2022, 2024
William Mattingly
- Postdoctoral Fellow
- Smithsonian Institution
Abstract
Project Narrative - This project uses machine learning (ML) models to extract data from an archive of anti-apartheid solidarity letters predominantly written by Black South African women. This project intends to utilize newly developed optical character recognition (OCR) and handwritten text recognition (HTR) methods to render images of handwritten letters into machine readable text. Once processed, we will then train custom ML models to produce triplets, meaning two or more nouns related via a verb that indicate a qualitative relationship between two categories of data.

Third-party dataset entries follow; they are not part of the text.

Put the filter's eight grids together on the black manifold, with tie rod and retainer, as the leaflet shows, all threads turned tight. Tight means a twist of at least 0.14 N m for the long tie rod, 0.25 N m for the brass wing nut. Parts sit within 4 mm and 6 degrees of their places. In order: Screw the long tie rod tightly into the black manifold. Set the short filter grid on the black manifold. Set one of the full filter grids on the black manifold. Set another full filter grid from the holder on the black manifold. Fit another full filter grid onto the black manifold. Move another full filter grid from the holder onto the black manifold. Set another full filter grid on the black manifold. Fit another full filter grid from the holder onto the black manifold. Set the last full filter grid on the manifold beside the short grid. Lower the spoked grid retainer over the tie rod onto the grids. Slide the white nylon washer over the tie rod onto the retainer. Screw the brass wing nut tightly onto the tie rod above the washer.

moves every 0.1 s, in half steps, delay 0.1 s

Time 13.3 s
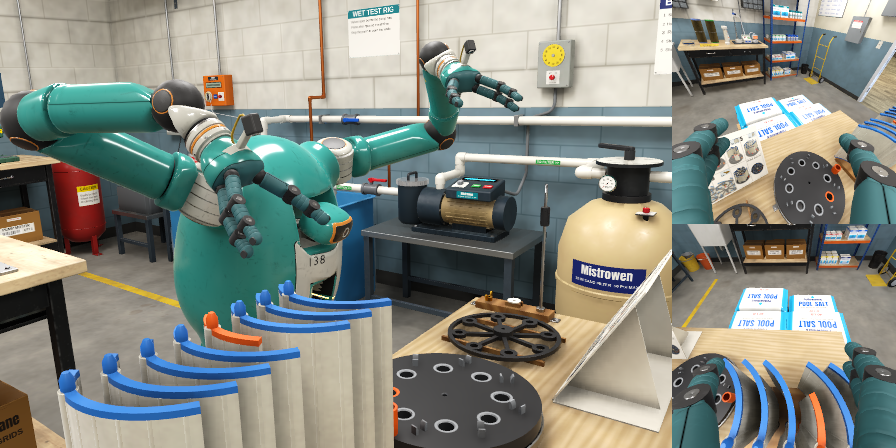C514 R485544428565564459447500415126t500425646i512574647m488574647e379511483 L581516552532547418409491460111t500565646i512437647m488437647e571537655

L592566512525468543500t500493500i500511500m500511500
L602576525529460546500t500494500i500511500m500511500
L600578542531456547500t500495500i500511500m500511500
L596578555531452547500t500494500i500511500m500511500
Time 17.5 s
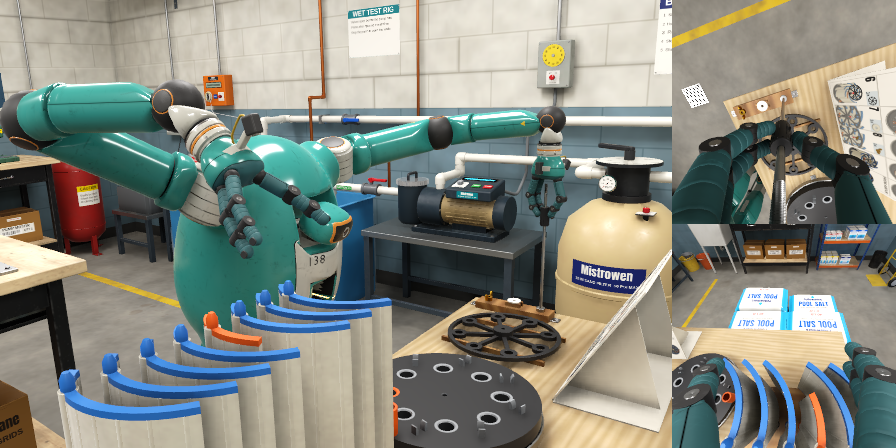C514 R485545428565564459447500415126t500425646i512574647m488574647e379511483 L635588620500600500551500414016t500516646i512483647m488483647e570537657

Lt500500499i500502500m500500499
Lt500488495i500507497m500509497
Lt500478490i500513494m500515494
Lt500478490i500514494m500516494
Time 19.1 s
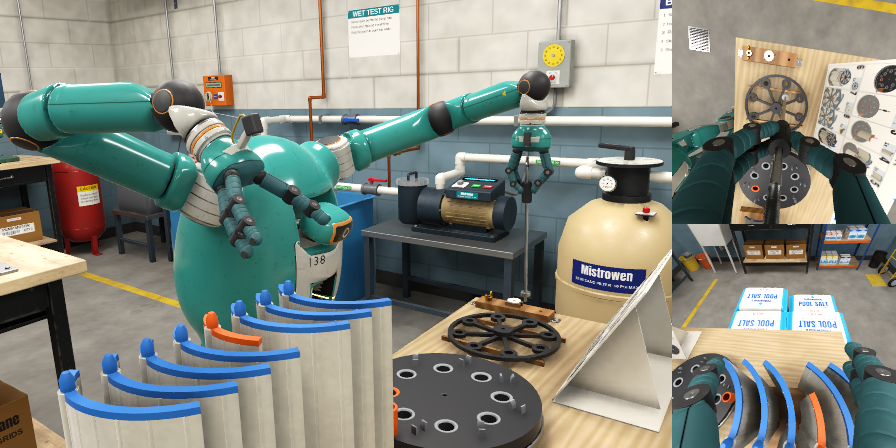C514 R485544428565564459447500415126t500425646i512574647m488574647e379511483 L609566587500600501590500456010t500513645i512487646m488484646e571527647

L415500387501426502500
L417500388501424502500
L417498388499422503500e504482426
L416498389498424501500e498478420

A knowledge base derived from entity triplets will permit us to better understand the lives, struggles and contributions of Black women in South Africa by collecting data on relations embedded in their own words.
Abstract
The Personal Writes the Political (PWP) is a digital humanities project that applies advanced machine learning (ML) models to anti-apartheid solidarity letters predominantly authored by Black South African women. We created a software pipeline called Careful Recall (Caracal) which automates the transcription of handwritten materials into machine readable text and conducts named entity recognition to distinguish between private identifying information from relevant research data in highly sensitive handwritten archives. We will use Caracal to extract modest datasets from selections of thematically united letters we call focal clusters. In addition we will conduct skills transfer to this collections' home archive, the Mayibuye Centre Archive.